Path A: basic indexing (Phase 1)

  • Parse indices into a strided view of destination.
  • Use copy semantics compatible with current alpha=1, beta=0 style behavior.
  • CPU first; no advanced index tensor support required.

This path can be implemented without adding a new backend kernel by composing existing view + contiguous/copy logic.

Path B: advanced indexing (Phase 2+)

  • Normalize tensor/mask indices.
  • Dispatch to a backend TensorBackend/BackendSession indexing method if available.
  • Fallback behavior:
    • CPU backend: reference implementation.
    • Backends without extension: return explicit Error::DeviceError or use documented slow fallback (if implemented).
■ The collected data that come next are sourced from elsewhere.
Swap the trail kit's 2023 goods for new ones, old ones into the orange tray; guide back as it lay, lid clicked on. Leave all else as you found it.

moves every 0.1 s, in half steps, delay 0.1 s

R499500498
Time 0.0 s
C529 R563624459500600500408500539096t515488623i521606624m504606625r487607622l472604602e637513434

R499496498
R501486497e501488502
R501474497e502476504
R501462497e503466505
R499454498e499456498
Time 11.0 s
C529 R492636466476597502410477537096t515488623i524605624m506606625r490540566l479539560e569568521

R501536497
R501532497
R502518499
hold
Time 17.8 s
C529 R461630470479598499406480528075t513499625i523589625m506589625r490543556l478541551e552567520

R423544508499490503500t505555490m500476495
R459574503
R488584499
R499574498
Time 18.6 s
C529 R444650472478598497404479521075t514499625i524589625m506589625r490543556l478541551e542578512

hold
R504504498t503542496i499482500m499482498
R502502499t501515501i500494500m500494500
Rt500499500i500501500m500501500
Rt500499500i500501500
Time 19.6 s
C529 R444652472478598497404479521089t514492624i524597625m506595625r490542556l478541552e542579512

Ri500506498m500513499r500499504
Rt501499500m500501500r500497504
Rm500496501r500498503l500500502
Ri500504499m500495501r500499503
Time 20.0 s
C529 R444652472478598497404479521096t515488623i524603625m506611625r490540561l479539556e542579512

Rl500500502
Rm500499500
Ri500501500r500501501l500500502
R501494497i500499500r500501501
Aliasing Semantics and COW

Alias-preserving semantics (adopted)

set_item_ should preserve alias behavior of zero-copy views:

  • If v is a view of a (for example via narrow/select), then writing through v must update the shared underlying storage.
  • Equivalent aliases must observe the same updated values.

Example expectation:

let mut a = ...;
let mut v = a.narrow(1, 2, 3)?;
v.set_item_(..., &value)?;
// update is visible through `a` and other aliases of the same storage

Why not full COW as the default

A write-time implicit clone (“copy on write”) makes mutation behavior less predictable for view-heavy tensor code:

  • An in-place call may unexpectedly stop affecting aliases.
  • The meaning of “in-place” diverges from PyTorch-style storage semantics.
  • AD safety still requires mutation tracking and checks; COW does not replace version counter / view+in-place validation.

Practical policy

  • Do not perform implicit deep-copy split on set_item_ for normal execution.
  • Keep mutation semantics storage-based (alias-preserving).
  • Handle AD safety explicitly via guards and version tracking (see below).

AD Safety Policy

Phase 2 policy

Introduce explicit mutation tracking:

  • Shared version counter across aliased views.
  • Bump on any in-place write.
  • Validate saved values during backward/HVP and error on stale versions.
  • Add view+in-place conflict checks for tracked tensors.

This mirrors the PyTorch safety model conceptually, while keeping tensor storage independent from the graph-level AD rules owned by tidu and tenferro’s AD crates.

GPU Notes

  • API should be backend-neutral from day one.
  • CubeCL/CUDA kernels for advanced indexing can be added incrementally behind the existing backend traits. ROCm remains a stub until explicitly implemented.
  • Deterministic behavior with duplicate indices should be explicitly specified (especially for accumulate=true).

Rollout Plan

  1. Phase 1: set_item_ basic indexing only (CPU), AD-unsafe cases rejected.
  2. Phase 2: add a backend indexing method and IndexingDescriptor::IndexPut.
  3. Phase 3: version counter + view/in-place safety checks for AD.
  4. Phase 4: GPU advanced indexing kernels and deterministic policy completion.

Non-goals (initial phases)

  • Full NumPy/PyTorch advanced indexing parity in Phase 1.
  • Implicit cross-device data movement during assignment.
  • Enabling in-place mutation inside AD paths before safety tracking lands.